地区でも一番長い牧師たちに聞くと、このように荒尾を会場に地区教育部の行事をしたことははじめてではないかとのことでした。熊本地区の教会・信徒の多くは熊本市内に集中しているので、荒尾教会・荒尾めぐみ幼稚園に来れてとても嬉しかったと、何人もの方から言われました。

教会・幼稚園として、神さまから大きな祝福をいただいた一日でした。(有明海のほとり便り no.178)

礼拝と現場の両方によって

『信徒の友 10月号』では「献身者を支える」という特集が組まれています。その中で、佐々木結(ひとし)さんという同志社大神学部生の文章が胸を打ちました。

佐々木さんは東京の弓町本郷教会に通う両親のもとで育ちますが、スムーズに召命が与えられたわけではありません。むしろ「疑うならとことん疑ってみようと考え」同志社神学部へと進みます。神学の学びに励み「知識は増しましたが信仰は深まりませんでした。」

そんな佐々木さんの転機となったのは、「バザールカフェ」との出会いです。そこは、京都教区が運営に関わり、元宣教師館を使って、セクシュアリティ、年齢、国籍など、多様な人たちが集うカフェです。私が親しくしている友人たちも関わっているカフェで、一度ぜひ訪問したいと願っています。

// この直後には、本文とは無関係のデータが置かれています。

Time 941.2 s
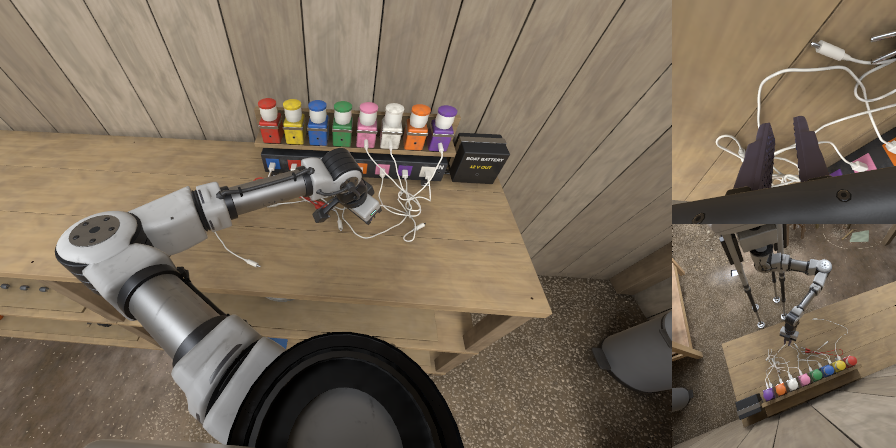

佐々木さんはその中心メンバーとなり、いまでは運営委員も務めるようになります。そして変わっていくのです。

神学部で学び始めてから5年半がたち、ようやく気づきました。神学生の学びにおいて重要なのは教室と現場の両方で、それぞれの学びが互いに関わって両輪のように回転していくことなのだ、と。

佐々木さんの言葉を私たちの日々に置き換えるならば、信仰生活において重要なのは礼拝と現場の両方なのです。そして「現場」とは、私たち一人一人が月曜から土曜まで遣わされている家庭や職場・学校などでしょう。それぞれの「現場」は単なる場や空間ではありません。そこにも働かれる神さまの息吹に深く耳を傾けていくこと、そして隣人を愛することを通して、私たちの信仰も確かに深まっていくのではないでしょうか。(有明海のほとり便り no.177)

オンライン礼拝や紹介動画

新型コロナウイルスの蔓延によって、どの教会も礼拝の守り方を変更せざるを得なくなりました。先日の地区委員会・教師部委員会でも、ほとんどの教会でプログラムを短縮したり家庭礼拝に切り替えたりすることで、対応している様子が分かち合われました。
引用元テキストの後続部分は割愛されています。